Los llamados «alcaldes de panadería», como cabezas visibles del gremio, eran los principales promotores de los ardides empleados para conseguir mayor lucro en la fabricación del alimento fundamental del pueblo. El concejo, conocedor de estas actividades, luchó contra ellas usando diversos caminos, hasta llegar al punto de encarcelar a los «alcaldes» como ultimo remedio. La justificada falta de confianza en el gremio llevó al ayuntamiento a frecuentes controles de la elaboración del pan, para así conocer de forma fehaciente los precios reales a los que debería salir al mercado. El sistema empleado era el «escandallo» o sondeo, consistente en supervisar la cantidad de trigo necesario -dependiente de la calidad del grano- para producir una hogaza, teniendo en cuenta los gastos inherentes al proceso y el beneficio estimado para el panadero. Pero en el precio final del pan incidían demasiados factores. Uno era el de la fanega de trigo en si, sujeta a las variaciones meteorológicas y del mercado principalmente, aunque también a las épocas de escasez general o a circunstancias extraordinarias consecuencia de las guerras. Así, en "1796 se alertaba sobre el aumento en el consumo de pan con motivo del gran número de refugiados franceses existentes en la Isla, repitiéndose un caso paralelo poco después cuando los ingleses bombardearon Cádiz en 1797. Ahora eran gaditanos los que llenaban la Villa, disminuyendo rápidamente el abasto.

Otros factores influyentes en el precio final del pan eran los costos del transporte del grano, muy variables como se puede suponer, y el de su almacenaje, asunto éste nunca resuelto satisfactoriamente en la Isla de León, pues al no existir depósito, el trigo era guardado en locales de particulares cuyas condiciones no eran las óptimas para el fin dado, por lo cual muchas veces el grano se estropeó, germinando con el calor o llenándose de insectos. Quizá el municipio podría haber decidido algo más apropiado al respecto, pero no pareció existir gran interés, pues siempre se presentó como excusa la orden del Consejo otorgando prioridad a la construcción de las Casas Consistoriales. Paradójicamente, fue el mismo ayuntamiento el que indirectamente encareció aún más el valor de la hogaza cuando obligó a los panaderos a usar la nueva panadería pública, cobrando como tasa seis maravedís por cada fanega y media amasada.

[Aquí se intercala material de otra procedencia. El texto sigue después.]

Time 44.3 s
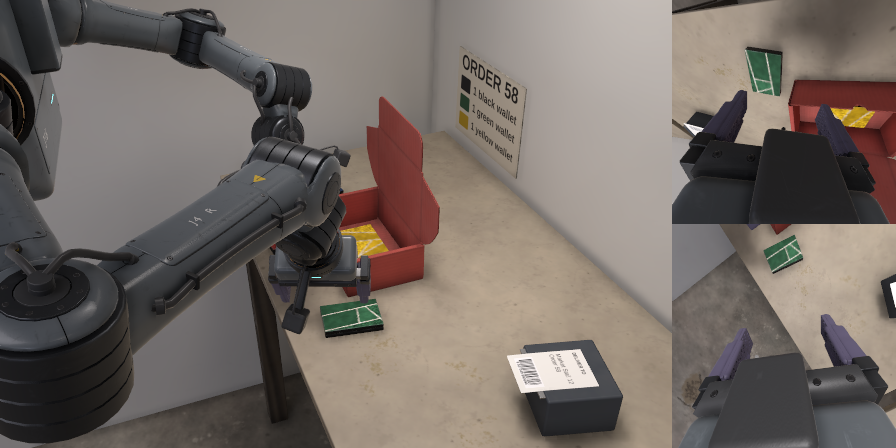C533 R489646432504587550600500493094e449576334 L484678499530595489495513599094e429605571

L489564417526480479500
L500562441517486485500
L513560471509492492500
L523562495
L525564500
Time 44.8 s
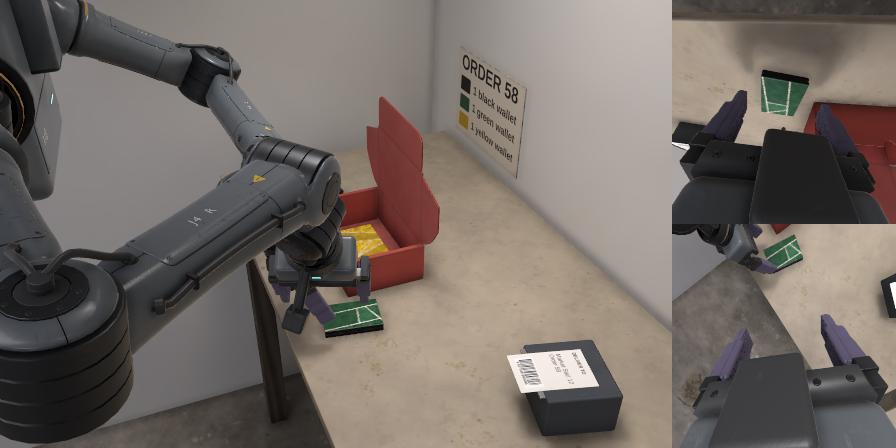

Ante las anormalidades en los abastecimientos, el ayuntamiento intervino asiduamente en los mismos y se convirtió en el principal proveedor de la Villa, en un intento por erradicar las especulaciones con algo tan vital para el pueblo como era el pan, pero también para solucionar los graves problemas traídos por las crisis verdaderas. No obstante, en su labor de aprovisionador de la Villa durante las carencias reales y ficticias, el municipio se encontró permanentemente con un problema difícil de superar: la falta de fondos en las arcas municipales para las compras de grano. En condiciones normales se empleaba el capital acumulado en «propios y arbitrios», con la intención de reintegrarlo una vez cobrado el grano a los panaderos. Pero ocurría que éstos no lo abonaban hasta vender las hogazas de pan, lo cual, no siempre garantizaba la recuperación automática del capital invertido. También podía suceder que las crisis fueran demasiado prolongadas o demasiado profundas, acarreando la inversión de elevadas sumas de dinero, cada vez mayores en directa proporción al aumento del número de habitantes.

Como quiera que fuera, el municipio fue consumiendo poco a poco los caudales públicos empezando por los destinado a las, tan necesarias obras públicas proyectadas, originándose sucesivos aplazamientos de las mismas, en especial la de las Casas Consistoriales. Incluso se pensó recurrir a los ciento cincuenta vales reales comprados en 1783 por un valor de trescientos mil reales, pero una falta de acuerdo entre los regidores impidió la transacción y posterior inversión de este capital. La creciente penuria económica municipal y la necesidad de alimentar al pueblo, dio paso a una solución sui generis al problema del abastecimiento: recurrir a los particulares. Según esta fórmula, se permitía la existencia de negocios privados en torno al pan, siendo cuenta de los promotores el aporte del grano, su elaboración y venta, así como los gastos de transporte y almacenaje, y el pago de los impuestos a la Real Hacienda.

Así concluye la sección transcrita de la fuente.